The exemplary method may be implemented on one or more general purpose computers, special purpose computer(s), a programmed microprocessor or microcontroller and peripheral integrated circuit elements, an ASIC or other integrated circuit, a digital signal processor, a hardwired electronic or logic circuit such as a discrete element circuit, a programmable logic device such as a PLD, PLA, FPGA, Graphical card CPU (GPU), or PAL, or the like. In general, any device, capable of implementing a finite state machine that is in turn capable of implementing the flowchart shown in FIGS. 3 and/or 4, can be used to implement the method for modification of n-gram statistics. As will be appreciated, while the steps of the method may all be computer implemented, in some embodiments one or more of the steps may be at least partially performed manually.

As will be appreciated, the steps of the method need not all proceed in the order illustrated and fewer, more, or different steps may be performed.

Without intending to limit the scope of the exemplary embodiment, the following examples demonstrate the applicability of the method using a set of documents.

EXAMPLES

A random sample of 100 books was taken from the Gutenberg project (https://www.gutenberg.org/). All of the 5-grams were extracted from these books and their statistics generated.

First, the robustness of the reconstruction method of Tealdi and Gallé was evaluated, when the approach Michel is taken for removing all n-grams occurring less than M times. M ranged from 1 to 10. The method of Tealdi and Gallé ensures that all obtained chunks are correct, but only if the underlying graph is complete, meaning it reflects exactly all n-grams and their count. However, the method still can yield many correct chunks even when the dataset is incomplete. This is demonstrated by running the method on the incomplete dataset and determining what proportion of the reconstructed chunks are actually correct. Ideally, a significant proportion of the reconstructed chunks should be wrong so that a potential attacker is not able to trust the outcome of the reconstruction.

The presence of reconstructed subsequences longer than 5 words that are present in the original text was evaluated (for efficiency reasons a random sample of 1000 reconstructed subsequences was employed). The results are shown in FIG. 8. The x-axis of the graph corresponds to the number of n-grams that were removed and the y-axis to the error rate. For this method, the error rate decreases with increasing number of removed n-grams, partly because there are fewer chunks in general, and more of them seem to be correct. As can been seen, in none of the cases is the error rate above about 5%, meaning that 95% of the reconstructed chunks correspond to real substrings of the text.
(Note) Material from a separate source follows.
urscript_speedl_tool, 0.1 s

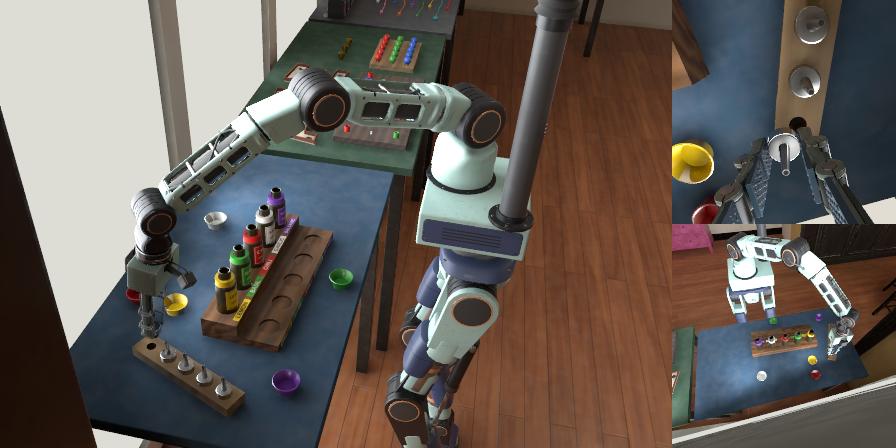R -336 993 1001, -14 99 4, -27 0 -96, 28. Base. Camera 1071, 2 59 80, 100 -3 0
This was compared the exemplary method described above. For simplicity the same value of K (i.e., K=K′) is used for Algorithms 1 and 2, resulting in an addition of a total of 4K edges. δ_maxwas set to 20 and λ to 0.5. The error rate of the method is also shown in FIG. 8 for different numbers of modified edges. With a much lower number of modified edges than in the standard method, a much higher error rate is achieved, reaching 20% with K=200,000 iterations for each Algorithm.

In the exemplary method, the aim is not simply to hinder reconstruction, but also to allow the dataset to be useful if released in that manner. To provide a measure of the utility, it is assumed that the goal is to construct a language model out of the collected n-grams, a goal that covers many different applications. The perplexity of a language model created of the modified corpora (either through removing edges, as in the method of Michel, or by adding edges in the present method) is thus evaluated. For this purpose, the CMU-Cambridge Statistical Language Modeling Toolkit v2 was used (http://svr-www.eng.cam.ac.uk/prc14/toolkit.html, described in CLARKSON, et al., “Statistical Language Modeling Using the CMU-Cambridge Toolkit,” Proc. ESCA Eurospeech 1997), with default options (Good-Turing discounting is used).

For testing, an additional 100 random books (not contained in the ones used to create the modified n-gram statistics) were used and average perplexity (ppx) is shown for the language models in FIGS. 9 and 10. FIG. 9 shows the results for language models obtained by removing n-grams occurring less than M times, with M ranging from 0-10. It can be seen that the perplexity deteriorates (increases) quickly when removing less frequent n-grams. FIG. 10 shows the results for language models generated with the n-gram statistics obtained by the exemplary method. It can be seen that in adding edges, the deterioration is not only less acute, but also more gentle, making it easier to control.

It should be noted that the baseline perplexity, corresponding to M=0, is 7.55, which is only slightly lower than the values obtained by adding edges.

The evaluations suggest that the exemplary method for adding n-grams performs better than the standard method of removing less-frequent n-grams. First, the inferred substrings using the method of Tealdi and Gallé are more likely to be wrong. Second, the utility of the modified n-gram corpus for language modeling is only slightly worse, with respect to learning the language model, than the perfect information.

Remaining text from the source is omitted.